Import the certificate to AWS Certificate manager in the us-east-1 region, even if your API is located in a different region. If you are prompted for the certificate chain you can copy it from here.
Add your custom domain in the API Gateway console and select the certificate you just added. Check the AWS support article for more information on how to do this.
It usually takes about 45 minutes for the custom domain to finish initializing. Once it's done it will give you a new Cloudfront URL. Go ahead and make sure your API still works through this new URL.
Go to the Cloudflare DNS tab and setup a CNAME record pointing to Cloudfront URL you just created.
Switch to the crypto tab and set your SSL mode to "Full (Strict)". If you skip this step you'll get a redirect loop.
That's it. Enjoy your new highly available API served from your custom domain!
Set up Amazon's API Gateway Custom Domain with CloudFlare
In your AWS management console go to the API Gateway service and select Custom Domain Names from the left menu.
Click the Create button.
Log into CloudFlare, select your domain and open the Crypto tab
Go to SSL and set your SSL mode to "Full (Strict)" to avoid a redirect loop.
Go to Origin Certificates and click Create Certificate
Let CloudFlare generate a private key and a CSR and choose RSA as the private key type
Make sure that the hostname for your custom API domain is covered. (e.g. api.mydomain.com. You can specifically configure this custom domain or use a wildcard such as *.mydomain.com as is configured by default.
Pick PEM as the key format which is selected by default.
In AWS switch to region US-EAST-1 and goto the Certificate Manager.
Click Import a Certificate.
Copy the certificate body from your CloudFlare certificate to Certificate body to the configuration of the custom domain in the AWS Management Console.
Copy the Private key to the certificate private key field in the console
In the certificate chain copy the Cloudflare Origin CA - RSA Root which can be found here.
Enter your custom domain name in the AWS console and a name for your certificate
Now the custom domain name will be created in AWS CloudFront. It can take up to an hour before the domain becomes active.
The next thing you need to do is set up the mappings of the custom domain in the AWS Console.

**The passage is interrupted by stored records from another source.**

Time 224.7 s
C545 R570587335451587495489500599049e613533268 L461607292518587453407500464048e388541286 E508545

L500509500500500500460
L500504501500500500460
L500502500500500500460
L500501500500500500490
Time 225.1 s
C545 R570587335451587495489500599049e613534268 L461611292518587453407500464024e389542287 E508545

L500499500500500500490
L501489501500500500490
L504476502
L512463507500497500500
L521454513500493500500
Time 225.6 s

The final step is to create a new CNAME Record in CloudFlare to link your domain to the CloudFront url. When you open the settings page of your custom domain in the AWS console copy the Distribution domain name. This is the domain you need to use when creating the new CNAME Record.
Source
I couldn't get any of the other answers to work. So I ended up having AWS generate the certificate instead of using a Cloudflare Origin one. That's because AWS wouldn't accept my Cloudflare certificate, even when the chain was provided. I couldn't see Cloudflare in Mozilla's Certificate Authority list (which is what AWS relies on, according to the docs) so I guess that makes sense.

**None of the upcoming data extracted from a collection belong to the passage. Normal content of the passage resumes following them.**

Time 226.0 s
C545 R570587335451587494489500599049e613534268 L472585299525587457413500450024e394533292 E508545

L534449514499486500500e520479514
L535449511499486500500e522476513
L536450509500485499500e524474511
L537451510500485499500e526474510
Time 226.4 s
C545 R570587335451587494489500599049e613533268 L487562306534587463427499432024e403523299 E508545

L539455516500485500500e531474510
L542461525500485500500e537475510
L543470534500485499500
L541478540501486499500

Here's the outline of my solution:
Create AWS Route53 Zone
Create AWS ACM Certificate (must be in us-east-1) with validation method DNS
Create Cloudflare DNS Record with the output of (2)
Create AWS API Gateway Domain Name
Create Cloudflare DNS CNAME Record pointing '#' (root domain) to the Cloudfront domain name from step (4)
Create AWS API Gateway Base Path Mapping
This should be roughly it. May this help someone. Feel free to ask questions.
Both existing answers to this question are correct, but if the issue still persists even after following these directions perfectly, try going into the API Gateway settings, navigate to "Custom Domain Name" and configure the Base Path Mappings.
This was the missing step that solved all my problems.